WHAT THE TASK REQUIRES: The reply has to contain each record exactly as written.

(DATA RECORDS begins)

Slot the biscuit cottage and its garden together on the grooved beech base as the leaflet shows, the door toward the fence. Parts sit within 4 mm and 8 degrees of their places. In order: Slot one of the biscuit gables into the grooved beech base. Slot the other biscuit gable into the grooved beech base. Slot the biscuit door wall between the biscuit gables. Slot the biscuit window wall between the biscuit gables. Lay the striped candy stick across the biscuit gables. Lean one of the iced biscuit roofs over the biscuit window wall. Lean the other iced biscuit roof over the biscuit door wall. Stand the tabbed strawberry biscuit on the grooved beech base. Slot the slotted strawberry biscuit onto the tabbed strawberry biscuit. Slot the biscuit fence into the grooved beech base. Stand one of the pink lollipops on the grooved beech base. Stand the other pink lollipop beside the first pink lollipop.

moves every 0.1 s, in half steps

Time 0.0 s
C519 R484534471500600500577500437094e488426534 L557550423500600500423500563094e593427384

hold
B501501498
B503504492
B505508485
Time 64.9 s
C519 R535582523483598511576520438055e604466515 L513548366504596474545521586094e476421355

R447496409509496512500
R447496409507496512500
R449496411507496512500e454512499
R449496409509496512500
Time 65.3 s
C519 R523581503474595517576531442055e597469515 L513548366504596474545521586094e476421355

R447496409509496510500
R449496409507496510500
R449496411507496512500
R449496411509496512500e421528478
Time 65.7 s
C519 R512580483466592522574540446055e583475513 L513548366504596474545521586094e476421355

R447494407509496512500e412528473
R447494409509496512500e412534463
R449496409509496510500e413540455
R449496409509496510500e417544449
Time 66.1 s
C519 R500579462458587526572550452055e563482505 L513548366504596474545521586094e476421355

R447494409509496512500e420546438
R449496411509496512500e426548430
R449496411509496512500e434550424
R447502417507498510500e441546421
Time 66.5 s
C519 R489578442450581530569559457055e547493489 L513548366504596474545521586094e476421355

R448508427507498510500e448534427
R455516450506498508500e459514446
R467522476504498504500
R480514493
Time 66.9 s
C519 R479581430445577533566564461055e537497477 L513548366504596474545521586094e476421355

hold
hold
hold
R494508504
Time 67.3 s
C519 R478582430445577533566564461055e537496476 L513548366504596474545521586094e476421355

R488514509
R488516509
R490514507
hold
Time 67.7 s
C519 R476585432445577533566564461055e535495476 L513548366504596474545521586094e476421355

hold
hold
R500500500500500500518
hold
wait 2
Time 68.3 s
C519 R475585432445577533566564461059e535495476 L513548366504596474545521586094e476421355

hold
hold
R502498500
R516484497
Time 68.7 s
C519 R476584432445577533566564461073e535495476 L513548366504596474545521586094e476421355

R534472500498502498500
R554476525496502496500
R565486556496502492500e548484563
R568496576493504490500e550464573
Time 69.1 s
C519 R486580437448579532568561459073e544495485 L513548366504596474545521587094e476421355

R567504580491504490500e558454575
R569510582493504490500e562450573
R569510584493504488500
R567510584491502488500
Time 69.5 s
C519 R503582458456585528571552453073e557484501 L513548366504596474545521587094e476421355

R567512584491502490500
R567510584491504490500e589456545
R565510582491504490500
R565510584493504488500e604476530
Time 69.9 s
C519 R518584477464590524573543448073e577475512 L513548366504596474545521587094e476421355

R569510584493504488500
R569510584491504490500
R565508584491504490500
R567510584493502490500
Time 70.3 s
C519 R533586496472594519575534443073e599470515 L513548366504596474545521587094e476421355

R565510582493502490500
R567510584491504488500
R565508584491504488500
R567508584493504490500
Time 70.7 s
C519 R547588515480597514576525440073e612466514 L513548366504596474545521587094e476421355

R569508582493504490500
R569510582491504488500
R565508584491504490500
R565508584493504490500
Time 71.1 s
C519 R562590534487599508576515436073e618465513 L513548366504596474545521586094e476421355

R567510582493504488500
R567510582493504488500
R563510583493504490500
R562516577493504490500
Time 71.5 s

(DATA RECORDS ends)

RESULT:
Slot the biscuit cottage and its garden together on the grooved beech base as the leaflet shows, the door toward the fence. Parts sit within 4 mm and 8 degrees of their places. In order: Slot one of the biscuit gables into the grooved beech base. Slot the other biscuit gable into the grooved beech base. Slot the biscuit door wall between the biscuit gables. Slot the biscuit window wall between the biscuit gables. Lay the striped candy stick across the biscuit gables. Lean one of the iced biscuit roofs over the biscuit window wall. Lean the other iced biscuit roof over the biscuit door wall. Stand the tabbed strawberry biscuit on the grooved beech base. Slot the slotted strawberry biscuit onto the tabbed strawberry biscuit. Slot the biscuit fence into the grooved beech base. Stand one of the pink lollipops on the grooved beech base. Stand the other pink lollipop beside the first pink lollipop.

moves every 0.1 s, in half steps

Time 0.0 s
C519 R484534471500600500577500437094e488426534 L557550423500600500423500563094e593427384

hold
B501501498
B503504492
B505508485
Time 64.9 s
C519 R535582523483598511576520438055e604466515 L513548366504596474545521586094e476421355

R447496409509496512500
R447496409507496512500
R449496411507496512500e454512499
R449496409509496512500
Time 65.3 s
C519 R523581503474595517576531442055e597469515 L513548366504596474545521586094e476421355

R447496409509496510500
R449496409507496510500
R449496411507496512500
R449496411509496512500e421528478
Time 65.7 s
C519 R512580483466592522574540446055e583475513 L513548366504596474545521586094e476421355

R447494407509496512500e412528473
R447494409509496512500e412534463
R449496409509496510500e413540455
R449496409509496510500e417544449
Time 66.1 s
C519 R500579462458587526572550452055e563482505 L513548366504596474545521586094e476421355

R447494409509496512500e420546438
R449496411509496512500e426548430
R449496411509496512500e434550424
R447502417507498510500e441546421
Time 66.5 s
C519 R489578442450581530569559457055e547493489 L513548366504596474545521586094e476421355

R448508427507498510500e448534427
R455516450506498508500e459514446
R467522476504498504500
R480514493
Time 66.9 s
C519 R479581430445577533566564461055e537497477 L513548366504596474545521586094e476421355

hold
hold
hold
R494508504
Time 67.3 s
C519 R478582430445577533566564461055e537496476 L513548366504596474545521586094e476421355

R488514509
R488516509
R490514507
hold
Time 67.7 s
C519 R476585432445577533566564461055e535495476 L513548366504596474545521586094e476421355

hold
hold
R500500500500500500518
hold
wait 2
Time 68.3 s
C519 R475585432445577533566564461059e535495476 L513548366504596474545521586094e476421355

hold
hold
R502498500
R516484497
Time 68.7 s
C519 R476584432445577533566564461073e535495476 L513548366504596474545521586094e476421355

R534472500498502498500
R554476525496502496500
R565486556496502492500e548484563
R568496576493504490500e550464573
Time 69.1 s
C519 R486580437448579532568561459073e544495485 L513548366504596474545521587094e476421355

R567504580491504490500e558454575
R569510582493504490500e562450573
R569510584493504488500
R567510584491502488500
Time 69.5 s
C519 R503582458456585528571552453073e557484501 L513548366504596474545521587094e476421355

R567512584491502490500
R567510584491504490500e589456545
R565510582491504490500
R565510584493504488500e604476530
Time 69.9 s
C519 R518584477464590524573543448073e577475512 L513548366504596474545521587094e476421355

R569510584493504488500
R569510584491504490500
R565508584491504490500
R567510584493502490500
Time 70.3 s
C519 R533586496472594519575534443073e599470515 L513548366504596474545521587094e476421355

R565510582493502490500
R567510584491504488500
R565508584491504488500
R567508584493504490500
Time 70.7 s
C519 R547588515480597514576525440073e612466514 L513548366504596474545521587094e476421355

R569508582493504490500
R569510582491504488500
R565508584491504490500
R565508584493504490500
Time 71.1 s
C519 R562590534487599508576515436073e618465513 L513548366504596474545521586094e476421355

R567510582493504488500
R567510582493504488500
R563510583493504490500
R562516577493504490500
Time 71.5 s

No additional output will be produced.